People v. Noguera

*650MOSK, J.

I concur in the judgment. After review, I have found no reversible error or other defect.

I write separately to comment on the majority’s treatment of defendant’s claim under Stringer v. Black (1992) 503 U.S._[117 L.Ed.2d 367, 112 S.Ct. 1130] (Stringer). As I stated in my dissenting opinion in People v. Proctor, ante, page 499 [15 Cal.Rptr.2d 340, 842 P.2d 1100]:

“In Stringer, the United States Supreme Court held that ‘if a State uses aggravating factors in deciding who shall be eligible for the death penalty or who shall receive the death penalty, it cannot use factors which as a practical matter fail to guide the sentencer’s discretion’ in contravention of the Eighth Amendment. [Citation.] It explained: ‘Although our precedents do not require the use of aggravating factors, they have not permitted a State in which aggravating factors are decisive to use factors of vague or imprecise content. A vague aggravating factor employed for the purpose of determining whether a defendant is eligible for the death penalty fails to channel the sentencer’s discretion. A vague aggravating factor used in the weighing process is in a sense worse, for it creates the risk that the jury will treat the defendant as more deserving of the death penalty than he might otherwise be by relying upon the existence of an illusory circumstance.’ [Citation.] Of course, California uses ‘aggravating factors’—labeled ‘special circumstances’ [citation]—to determine death eligibility. It also uses ‘aggravating factors’—bearing that very label [citation]—to decide between life and death.

“A narrow Stringer challenge could specifically attack any one or more of the factors set out in the standard jury instruction on the determination of penalty as vague and, for that reason, likely to invite an arbitrary and capricious choice of punishment in violation of the Eighth Amendment....
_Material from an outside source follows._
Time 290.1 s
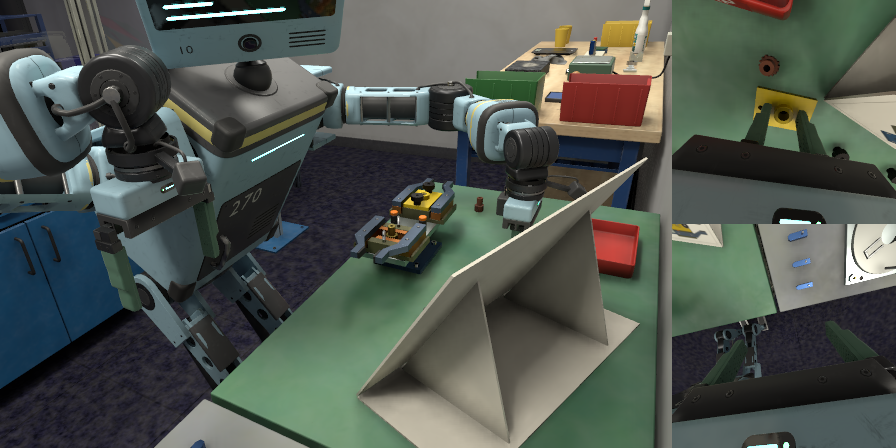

“A broader Stringer challenge could generally attack the standard jury instruction on the determination of penalty as vague at its very core and, for that reason, highly likely to invite an arbitrary and capricious choice of punishment in violation of the Eighth Amendment.” (People v. Proctor, supra, ante, at pp. 566-567 (dis. opn. of Mosk, J.); accord, People v. Tuilaepa, ante, 569, 596-597 [15 Cal.Rptr.2d 382, 842 P.2d 1142] (conc, opn. of Mosk, J.).)

Defendant’s Stringer challenge is narrow. He attacks factor (a), the “circumstances of the crime,” and factor (i), the “age of the defendant at the time of the crime.”
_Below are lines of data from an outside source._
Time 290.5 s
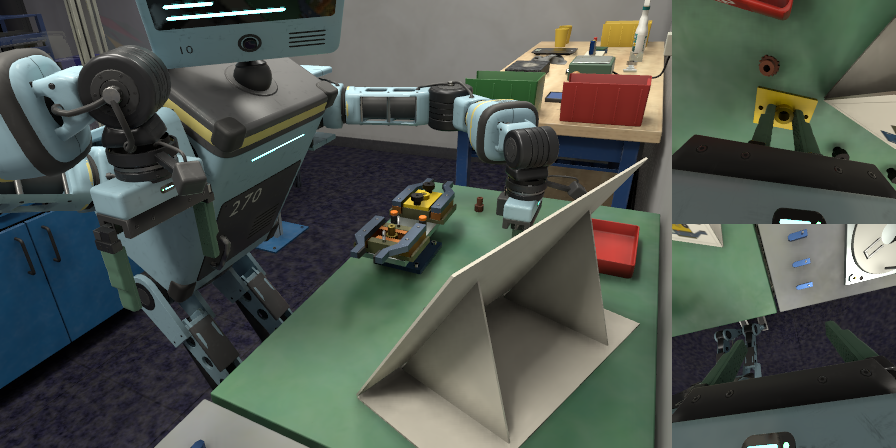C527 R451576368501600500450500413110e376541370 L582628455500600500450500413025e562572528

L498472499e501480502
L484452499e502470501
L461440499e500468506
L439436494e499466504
*651The majority reject the claim. They do so because they themselves do not find factors (a) and (i) to be vague. But “[wjhat is dispositive is not what jurists on appellate courts may announce, but what laypersons on juries may understand.” (People v. Proctor, supra, ante, at p. 567 (dis. opn. of Mosk, J.); accord, People v. Tuilaepa, supra, ante, at p. 597 (conc. opn. of Mosk, J.).) In this regard, consider factor (i). “We have held that ‘age’ can be aggravating or mitigating or neither depending on the peculiar facts of the individual case. (E.g., People v. Lucky (1988) 45 Cal.3d 259, 302 [247 Cal.Rptr. 1, 753 P.2d 1052].) Whether a juror would come to the same conclusion, however, is another matter." (People v. Tuilaepa, supra, ante, at p. 597 (conc. opn. of Mosk, J.).)
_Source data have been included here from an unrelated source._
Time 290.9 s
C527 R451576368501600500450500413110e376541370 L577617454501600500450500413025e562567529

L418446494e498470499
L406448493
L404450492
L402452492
In the course of their analysis, the majority appear to suggest that if a factor is not vague, it necessarily passes muster under the United States Constitution, even if it “ *leave[s] the sentencer free to evaluate the evidence in accordance with his or her own subjective values.’ ” (Maj. opn., ante, at p. 649, quoting People v. Tuilaepa, supra, ante, at p. 595.) Such a proposition would be too broad. “The requirements imposed by the federal charter are substantive as well as formal. Thus, a factor, no matter how clearly defined, is constitutionally invalid if, for example, it authorizes or allows a juror to ‘attach[] the “aggravating” label to’ matters ‘that are constitutionally impermissible or totally irrelevant to the sentencing process, such as . . .the race, religion, or political affiliation of the defendant’ or ‘to conduct that actually should militate in favor of a lesser penalty, such as perhaps the defendant’s mental illness.’ ” (People v. Tuilaepa, supra, ante, at pp. 597-598 (conc. opn. of Mosk, J.), quoting Zant v. Stephens (1983) 462 U.S. 862, 885 [77 L.Ed.2d 235, 255, 103 S.Ct. 2733].)

A successful Stringer challenge, it must be noted, does not automatically result in reversal. “As Stringer itself makes plain, an instruction incorporating a vague factor is subject to harmless-error analysis.” (People v. Tuilaepa, supra, ante, at p. 598 (conc. opn. of Mosk, J.).) On this record, even if one or both of the factors defendant attacks are deemed vague, no prejudice appears.

In conclusion, having found no reversible error or other defect, I concur in the judgment.

Appellant’s petition for a rehearing was denied March 10, 1993.